Re: Improper alerts/notifications

Post by CarlWedu »

That is the new IP.

Re: carbackup1, that is correct. It has been completely removed from CCM, applied and it still generates an alert.
rkennedy
Posts: 6579
Joined: Mon Oct 05, 2015 11:45 am

Re: Improper alerts/notifications

Post by rkennedy »

I wonder if you have multiple nagios processes running, what is the full output of ps -ef on the system?
Former Nagios Employee
CarlWedu
Posts: 51
Joined: Fri Aug 21, 2015 8:17 am

Re: Improper alerts/notifications

Post by CarlWedu »

ps -ef
You do not have the required permissions to view the files attached to this post.
rkennedy
Posts: 6579
Joined: Mon Oct 05, 2015 11:45 am

Re: Improper alerts/notifications

Post by rkennedy »

It looks like you have multiple nagios processes running, so you may want to kill off one of them and start it up again manually.

Code: Select all

nagios   64556     1  0 May26 ?        00:51:26 /usr/local/nagios/bin/nagios -d /usr/local/nagios/etc/nagios.cfg
nagios   56637     1  0 Apr22 ?        06:10:42 /usr/local/nagios/bin/nagios -d /usr/local/nagios/etc/nagios.cfg
This would explain the 'haunting' of the old alerts. Once you have just the active process running, things should work as expected.
Former Nagios Employee
CarlWedu
Posts: 51
Joined: Fri Aug 21, 2015 8:17 am

Re: Improper alerts/notifications

Post by CarlWedu »

killed all but one of those processes. made a ccm change and applied. more nagios processes started during that so i killed the other old one as well. now have just the self-started new ones:

[root@nagiosxi ~]# ps -ef | grep /usr/local/nagios/etc/nagios.cfg
root 11864 12259 0 15:55 pts/0 00:00:00 grep /usr/local/nagios/etc/nagios.cfg
nagios 53829 1 0 15:46 ? 00:00:03 /usr/local/nagios/bin/nagios -d /usr/local/nagios/etc/nagios.cfg
nagios 53880 53829 0 15:46 ? 00:00:00 /usr/local/nagios/bin/nagios -d /usr/local/nagios/etc/nagios.cfg


still seeing alerts on the operations screen for devices that have been removed from ccm, like the backup1. did notice that the notifications for that are going to a contact that doesnt exist.

***

will check again in the morning to see if alerts have resolved themselves. thanks!
rkennedy
Posts: 6579
Joined: Mon Oct 05, 2015 11:45 am

Re: Improper alerts/notifications

Post by rkennedy »

There will be child processes that started (which are ok), but if the PPID isn't equal to the PID for the single Nagios process that's when I'd be worried.

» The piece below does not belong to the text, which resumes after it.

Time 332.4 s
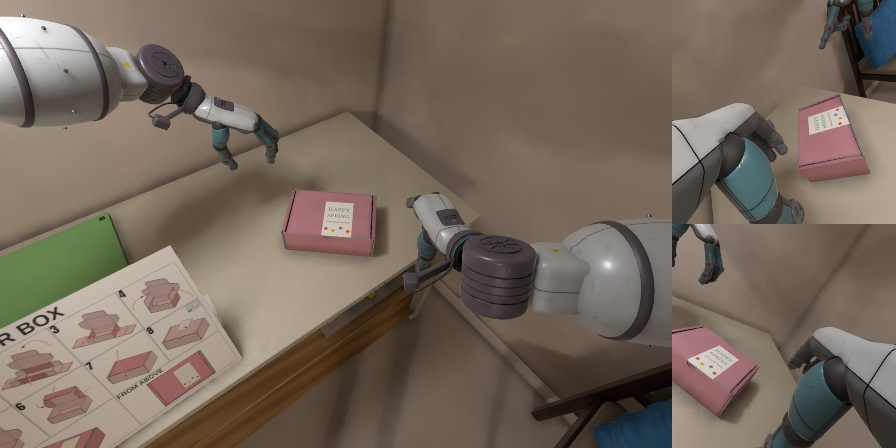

If you're still seeing issues in the morning, please post the output of ps -ef once again.
Former Nagios Employee
CarlWedu
Posts: 51
Joined: Fri Aug 21, 2015 8:17 am

Re: Improper alerts/notifications

Post by CarlWedu »

last notification for "backup1" was 2016-06-01 15:18:12 and operations screen looks correct so far this morning.


what would cause additional instances of the nagios process to be started like that?
rkennedy
Posts: 6579
Joined: Mon Oct 05, 2015 11:45 am

Re: Improper alerts/notifications

Post by rkennedy »

To be honest, it's hard to say. It could have been from a multitude of different things happening. Most of the time relating to a time when the nagios service would be stopped / started.

I've seen it happen in the past because the old process couldn't be killed for whatever reason, and then a new one spawns.
Former Nagios Employee
CarlWedu
Posts: 51
Joined: Fri Aug 21, 2015 8:17 am

Re: Improper alerts/notifications

Post by CarlWedu »

thank you!!

/resolved
Locked